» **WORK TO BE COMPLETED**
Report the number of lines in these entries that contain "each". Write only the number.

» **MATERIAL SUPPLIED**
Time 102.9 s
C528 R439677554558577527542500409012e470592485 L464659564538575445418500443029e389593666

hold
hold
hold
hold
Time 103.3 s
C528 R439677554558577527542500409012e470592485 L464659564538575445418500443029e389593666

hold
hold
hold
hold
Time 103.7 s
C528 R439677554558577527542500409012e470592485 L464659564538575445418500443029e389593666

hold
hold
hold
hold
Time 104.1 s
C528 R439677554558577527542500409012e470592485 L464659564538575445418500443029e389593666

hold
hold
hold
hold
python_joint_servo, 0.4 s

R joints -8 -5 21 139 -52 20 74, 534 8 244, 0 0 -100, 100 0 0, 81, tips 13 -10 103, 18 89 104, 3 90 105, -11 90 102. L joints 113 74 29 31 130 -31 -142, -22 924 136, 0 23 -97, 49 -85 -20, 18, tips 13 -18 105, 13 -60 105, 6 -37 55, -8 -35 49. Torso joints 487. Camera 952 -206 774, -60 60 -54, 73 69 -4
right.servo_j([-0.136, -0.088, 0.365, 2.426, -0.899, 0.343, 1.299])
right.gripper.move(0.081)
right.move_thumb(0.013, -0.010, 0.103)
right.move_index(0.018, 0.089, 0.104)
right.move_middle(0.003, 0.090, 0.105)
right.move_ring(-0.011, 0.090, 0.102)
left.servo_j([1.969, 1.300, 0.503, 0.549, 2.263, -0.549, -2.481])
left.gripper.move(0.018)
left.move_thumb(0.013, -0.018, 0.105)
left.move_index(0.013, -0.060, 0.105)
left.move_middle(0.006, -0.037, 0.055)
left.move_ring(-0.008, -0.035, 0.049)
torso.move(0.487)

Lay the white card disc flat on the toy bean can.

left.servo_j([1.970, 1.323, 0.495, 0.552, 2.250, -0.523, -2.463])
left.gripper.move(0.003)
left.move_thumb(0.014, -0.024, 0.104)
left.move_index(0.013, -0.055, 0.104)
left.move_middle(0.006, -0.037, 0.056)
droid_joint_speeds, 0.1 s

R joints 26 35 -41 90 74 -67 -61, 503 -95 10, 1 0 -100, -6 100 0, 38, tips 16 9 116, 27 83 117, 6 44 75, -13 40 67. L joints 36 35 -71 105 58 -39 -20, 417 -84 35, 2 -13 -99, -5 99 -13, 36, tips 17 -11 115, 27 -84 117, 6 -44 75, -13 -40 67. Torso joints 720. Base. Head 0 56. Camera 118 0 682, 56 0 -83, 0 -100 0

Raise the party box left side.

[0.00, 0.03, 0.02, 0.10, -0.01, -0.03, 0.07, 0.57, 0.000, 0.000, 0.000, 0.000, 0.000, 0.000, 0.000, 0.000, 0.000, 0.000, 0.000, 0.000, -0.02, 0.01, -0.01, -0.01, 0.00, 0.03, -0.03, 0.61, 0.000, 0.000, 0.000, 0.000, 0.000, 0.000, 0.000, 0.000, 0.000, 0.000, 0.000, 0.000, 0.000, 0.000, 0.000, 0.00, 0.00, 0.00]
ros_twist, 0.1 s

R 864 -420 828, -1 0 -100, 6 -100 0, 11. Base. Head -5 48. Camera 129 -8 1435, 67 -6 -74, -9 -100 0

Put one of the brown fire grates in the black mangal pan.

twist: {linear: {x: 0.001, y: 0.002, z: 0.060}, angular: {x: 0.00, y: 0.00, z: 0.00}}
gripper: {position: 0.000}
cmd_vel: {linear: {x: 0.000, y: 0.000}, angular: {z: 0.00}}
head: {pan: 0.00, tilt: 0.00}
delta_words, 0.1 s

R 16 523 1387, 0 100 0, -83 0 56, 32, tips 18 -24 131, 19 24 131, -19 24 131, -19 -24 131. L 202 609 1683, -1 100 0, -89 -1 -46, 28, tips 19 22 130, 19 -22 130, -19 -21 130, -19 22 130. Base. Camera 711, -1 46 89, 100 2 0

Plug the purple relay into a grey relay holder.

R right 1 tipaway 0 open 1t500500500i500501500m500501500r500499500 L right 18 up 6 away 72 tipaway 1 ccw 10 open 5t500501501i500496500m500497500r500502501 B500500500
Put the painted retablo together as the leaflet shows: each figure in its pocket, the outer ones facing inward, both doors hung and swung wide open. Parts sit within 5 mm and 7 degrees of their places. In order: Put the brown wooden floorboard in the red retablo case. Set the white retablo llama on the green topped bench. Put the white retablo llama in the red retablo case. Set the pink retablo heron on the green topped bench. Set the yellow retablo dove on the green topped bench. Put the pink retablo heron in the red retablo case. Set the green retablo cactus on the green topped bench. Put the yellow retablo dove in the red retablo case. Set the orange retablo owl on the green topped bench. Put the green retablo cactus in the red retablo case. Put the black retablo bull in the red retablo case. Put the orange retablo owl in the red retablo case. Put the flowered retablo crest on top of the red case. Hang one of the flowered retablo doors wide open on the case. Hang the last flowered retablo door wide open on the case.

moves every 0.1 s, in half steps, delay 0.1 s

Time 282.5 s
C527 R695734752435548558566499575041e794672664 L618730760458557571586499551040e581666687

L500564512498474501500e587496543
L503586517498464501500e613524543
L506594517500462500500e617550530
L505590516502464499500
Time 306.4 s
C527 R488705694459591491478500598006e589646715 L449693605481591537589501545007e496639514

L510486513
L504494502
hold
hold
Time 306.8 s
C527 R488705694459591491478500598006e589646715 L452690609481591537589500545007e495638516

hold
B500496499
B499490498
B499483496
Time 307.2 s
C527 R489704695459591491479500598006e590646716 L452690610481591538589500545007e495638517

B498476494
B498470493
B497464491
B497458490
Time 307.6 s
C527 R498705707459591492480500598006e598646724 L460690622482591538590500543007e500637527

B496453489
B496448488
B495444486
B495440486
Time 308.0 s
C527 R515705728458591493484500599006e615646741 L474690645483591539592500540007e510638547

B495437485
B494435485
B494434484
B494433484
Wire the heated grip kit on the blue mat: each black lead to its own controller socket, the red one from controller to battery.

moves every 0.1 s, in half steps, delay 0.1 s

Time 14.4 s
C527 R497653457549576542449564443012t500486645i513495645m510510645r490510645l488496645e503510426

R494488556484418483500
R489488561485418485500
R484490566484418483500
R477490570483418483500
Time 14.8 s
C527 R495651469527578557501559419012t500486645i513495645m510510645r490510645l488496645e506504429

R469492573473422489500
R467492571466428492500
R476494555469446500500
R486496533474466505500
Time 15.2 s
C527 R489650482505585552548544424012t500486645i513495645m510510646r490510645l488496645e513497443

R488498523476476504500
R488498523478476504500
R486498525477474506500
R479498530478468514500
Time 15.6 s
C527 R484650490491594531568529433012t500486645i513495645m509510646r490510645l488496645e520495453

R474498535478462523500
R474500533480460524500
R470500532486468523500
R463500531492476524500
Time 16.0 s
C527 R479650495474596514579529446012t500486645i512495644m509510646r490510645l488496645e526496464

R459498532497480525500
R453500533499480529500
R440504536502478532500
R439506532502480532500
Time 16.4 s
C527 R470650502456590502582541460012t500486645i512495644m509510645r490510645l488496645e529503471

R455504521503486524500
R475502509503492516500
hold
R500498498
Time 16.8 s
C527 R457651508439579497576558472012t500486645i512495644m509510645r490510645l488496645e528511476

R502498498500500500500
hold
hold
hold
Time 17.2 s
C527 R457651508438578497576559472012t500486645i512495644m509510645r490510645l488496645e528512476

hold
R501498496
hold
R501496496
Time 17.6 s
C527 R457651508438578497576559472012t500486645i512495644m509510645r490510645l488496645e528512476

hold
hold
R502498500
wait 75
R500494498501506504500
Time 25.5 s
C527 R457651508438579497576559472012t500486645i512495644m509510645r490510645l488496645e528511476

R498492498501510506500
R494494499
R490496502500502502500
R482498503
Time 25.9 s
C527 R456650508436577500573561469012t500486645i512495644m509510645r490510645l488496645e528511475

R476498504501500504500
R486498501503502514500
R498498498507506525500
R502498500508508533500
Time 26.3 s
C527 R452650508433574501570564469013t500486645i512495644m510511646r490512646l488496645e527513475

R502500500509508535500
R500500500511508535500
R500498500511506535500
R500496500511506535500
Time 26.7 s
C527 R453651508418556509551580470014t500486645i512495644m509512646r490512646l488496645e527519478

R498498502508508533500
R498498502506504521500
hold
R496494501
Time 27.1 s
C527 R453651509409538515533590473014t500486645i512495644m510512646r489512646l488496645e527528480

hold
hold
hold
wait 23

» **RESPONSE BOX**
2